Welfare spending in the UK is a controversial topic. There is significant political and public concern at the growth of welfare spending in the past few decades. In particular, there is a fear that the growth of the welfare state is encouraging a ‘dependency culture’. But, how much has welfare spending actually increased by? Are we really a nation of scroungers or is the extent of welfare payments exaggerated? One important point to bear in mind is that in a recession, we expect welfare spending to increase. That is really the whole point of the welfare state – to provide a minimum income during a period of temporary unemployment.

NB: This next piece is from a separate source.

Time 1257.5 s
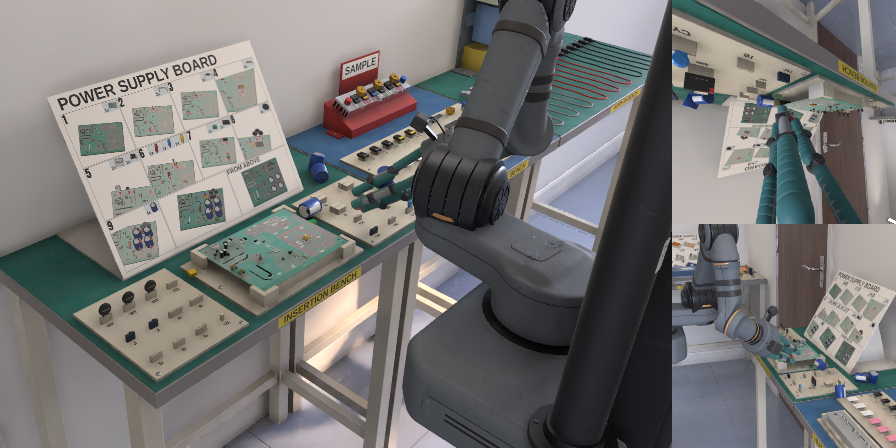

Welfare spending includes benefits the government pay to those out of work or on low incomes. It includes:

  • Job seekers allowance – unemployment benefit
  • Income support
  • Housing benefit
  • Child Benefit
  • Winter fuel allowance (1)

Growth in Nominal Welfare Spending


Since 2001, welfare spending has increased from £57bn t0 £115bn. However, the government are planning to stabilise welfare spending at £115bn through limiting entitlement and the increase in the amount paid. The government may argue without firm action now, the trend would see continued unaffordable increases in welfare.

Welfare Payments in Real Terms


If we look at welfare payments in real terms (adjusted for inflation), we see the growth is less spectacular. Nevertheless, even adjusted for inflation, the welfare bill has increased by £34bn since 2001.